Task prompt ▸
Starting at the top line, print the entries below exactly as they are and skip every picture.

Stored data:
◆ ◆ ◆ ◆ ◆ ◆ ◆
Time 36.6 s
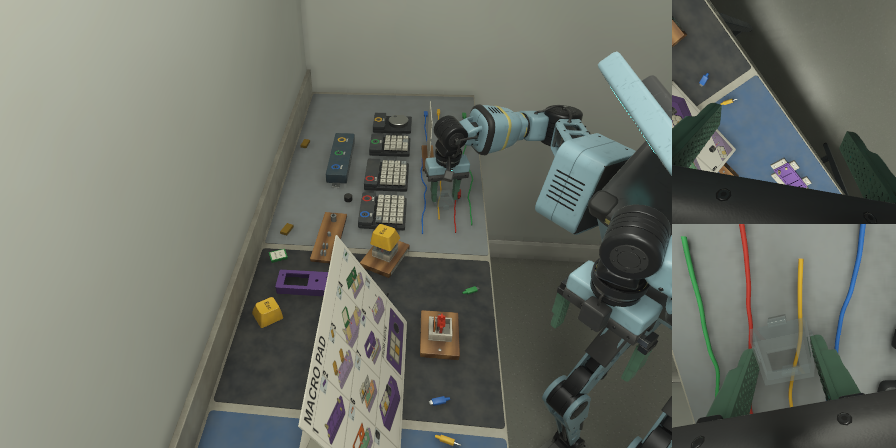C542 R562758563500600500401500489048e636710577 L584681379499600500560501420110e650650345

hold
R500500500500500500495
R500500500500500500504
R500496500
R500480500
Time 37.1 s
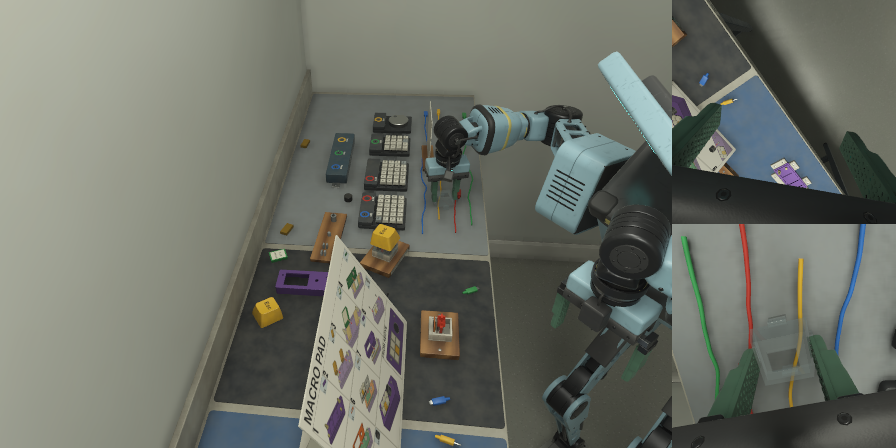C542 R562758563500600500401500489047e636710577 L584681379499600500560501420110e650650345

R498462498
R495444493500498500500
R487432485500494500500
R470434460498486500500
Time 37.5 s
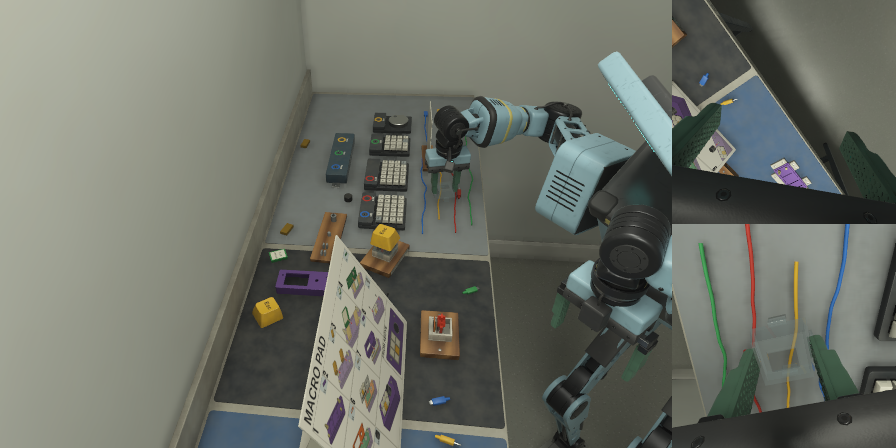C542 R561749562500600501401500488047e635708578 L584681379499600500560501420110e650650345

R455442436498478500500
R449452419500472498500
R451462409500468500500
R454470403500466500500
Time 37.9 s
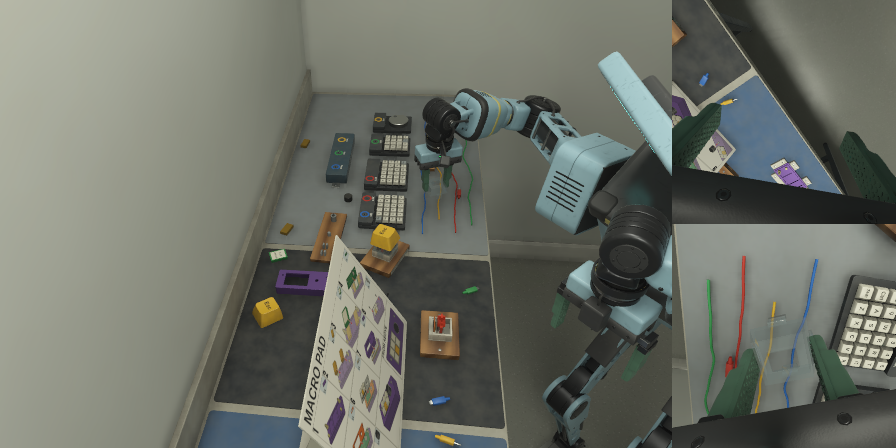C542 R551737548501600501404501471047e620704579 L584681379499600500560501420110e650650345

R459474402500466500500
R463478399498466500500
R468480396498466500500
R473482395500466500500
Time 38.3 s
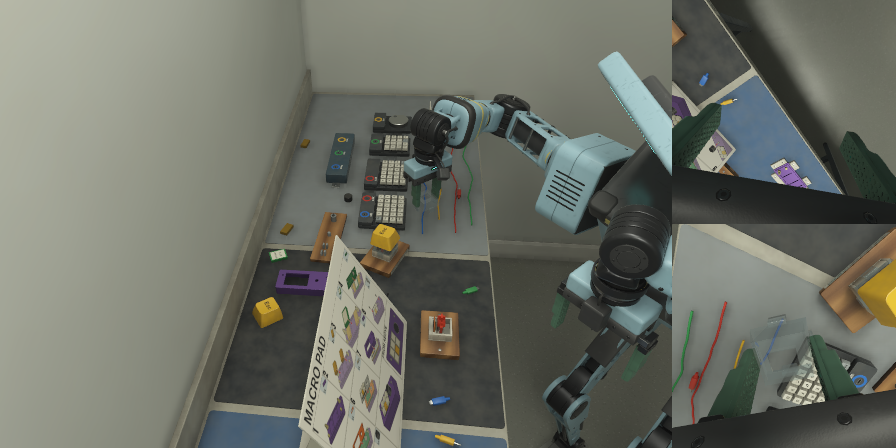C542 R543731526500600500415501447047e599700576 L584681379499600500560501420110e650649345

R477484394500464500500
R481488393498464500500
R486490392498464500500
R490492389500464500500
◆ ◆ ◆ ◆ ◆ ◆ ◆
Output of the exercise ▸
Time 36.6 s
C542 R562758563500600500401500489048e636710577 L584681379499600500560501420110e650650345

hold
R500500500500500500495
R500500500500500500504
R500496500
R500480500
Time 37.1 s
C542 R562758563500600500401500489047e636710577 L584681379499600500560501420110e650650345

R498462498
R495444493500498500500
R487432485500494500500
R470434460498486500500
Time 37.5 s
C542 R561749562500600501401500488047e635708578 L584681379499600500560501420110e650650345

R455442436498478500500
R449452419500472498500
R451462409500468500500
R454470403500466500500
Time 37.9 s
C542 R551737548501600501404501471047e620704579 L584681379499600500560501420110e650650345

R459474402500466500500
R463478399498466500500
R468480396498466500500
R473482395500466500500
Time 38.3 s
C542 R543731526500600500415501447047e599700576 L584681379499600500560501420110e650649345

R477484394500464500500
R481488393498464500500
R486490392498464500500
R490492389500464500500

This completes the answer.